Der Anti-Folter Ausschuss des Europarates hat die mangelnde psychiatrische Versorgung in einigen deutschen Justizvoll­zugs­anstalten kritisiert. Über die teilweise lange Einzelhaft von Häftlingen äußerte sich das Komitee zur Ver­hütung von Folter und unmenschlicher oder erniedrigender Behandlung oder Strafe des Europarats (CPT) in einem Bericht besorgt.

Wanne-Eickel, in der Kunstkirche St. Laurentius. Der Gefangene von Christian Rohlfs (1918). Auffällig: Die Gitterstäbe scheinen dort zu brechen, wo der Unfreie sie mit Stirn und mit Brust berührt.
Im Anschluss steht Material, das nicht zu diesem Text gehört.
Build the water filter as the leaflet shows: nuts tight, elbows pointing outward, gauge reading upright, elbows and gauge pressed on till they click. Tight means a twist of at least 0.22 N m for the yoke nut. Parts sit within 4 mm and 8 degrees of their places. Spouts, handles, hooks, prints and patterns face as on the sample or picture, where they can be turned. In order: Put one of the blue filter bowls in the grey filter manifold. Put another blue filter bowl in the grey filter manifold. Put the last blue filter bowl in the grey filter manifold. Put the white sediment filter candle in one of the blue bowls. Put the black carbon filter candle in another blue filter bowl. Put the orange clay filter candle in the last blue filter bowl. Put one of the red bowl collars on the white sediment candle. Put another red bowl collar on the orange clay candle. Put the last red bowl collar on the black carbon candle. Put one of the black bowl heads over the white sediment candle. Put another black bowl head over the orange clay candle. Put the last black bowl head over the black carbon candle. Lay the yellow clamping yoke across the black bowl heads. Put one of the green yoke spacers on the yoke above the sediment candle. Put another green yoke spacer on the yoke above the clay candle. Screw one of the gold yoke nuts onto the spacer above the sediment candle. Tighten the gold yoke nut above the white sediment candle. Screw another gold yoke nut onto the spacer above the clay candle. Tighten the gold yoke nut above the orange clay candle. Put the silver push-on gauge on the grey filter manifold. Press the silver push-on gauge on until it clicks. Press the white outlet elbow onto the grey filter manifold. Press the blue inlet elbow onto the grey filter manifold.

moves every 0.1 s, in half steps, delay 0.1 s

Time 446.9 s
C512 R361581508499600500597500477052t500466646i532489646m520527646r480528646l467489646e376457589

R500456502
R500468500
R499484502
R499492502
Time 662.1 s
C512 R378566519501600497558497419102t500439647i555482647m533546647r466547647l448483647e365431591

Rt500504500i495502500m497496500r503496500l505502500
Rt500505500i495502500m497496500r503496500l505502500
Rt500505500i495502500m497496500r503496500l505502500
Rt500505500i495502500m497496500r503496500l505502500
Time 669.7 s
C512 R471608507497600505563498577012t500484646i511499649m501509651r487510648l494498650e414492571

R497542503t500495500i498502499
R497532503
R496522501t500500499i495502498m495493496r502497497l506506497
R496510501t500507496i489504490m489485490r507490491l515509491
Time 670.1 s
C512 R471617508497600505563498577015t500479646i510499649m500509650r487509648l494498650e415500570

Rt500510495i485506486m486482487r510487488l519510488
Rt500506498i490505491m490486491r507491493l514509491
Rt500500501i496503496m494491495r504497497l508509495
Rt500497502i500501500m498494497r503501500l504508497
Ein Hoffnungszeichen.

In den zwei besuchten Justizvollzugsanstalten Bayreuth und Gelsenkirchen sei die psychiatrische Versorgung „besorgniserregend“ gewesen, heißt es in dem Bericht. Dort sei die Ausstattung mit Psychiatern „eindeutig un­zureichend“. Die Haftanstalten hätten zudem „große Schwierigkeiten, Häftlinge mit akuten psychischen Proble­men in ein angemessenes therapeutisches Umfeld zu verlegen“. Zudem bemängelte das CPT, dass in den Justizvollzugsanstalten Celle und Lübeck Häftlinge in Einzelhaft übli­cherweise rund 22 Stunden ohne Kontakt zu anderen Menschen in ihren Zellen verbrächten und ihnen nur äußerst begrenzter Kontakt zu anderen Menschen zugestanden werde.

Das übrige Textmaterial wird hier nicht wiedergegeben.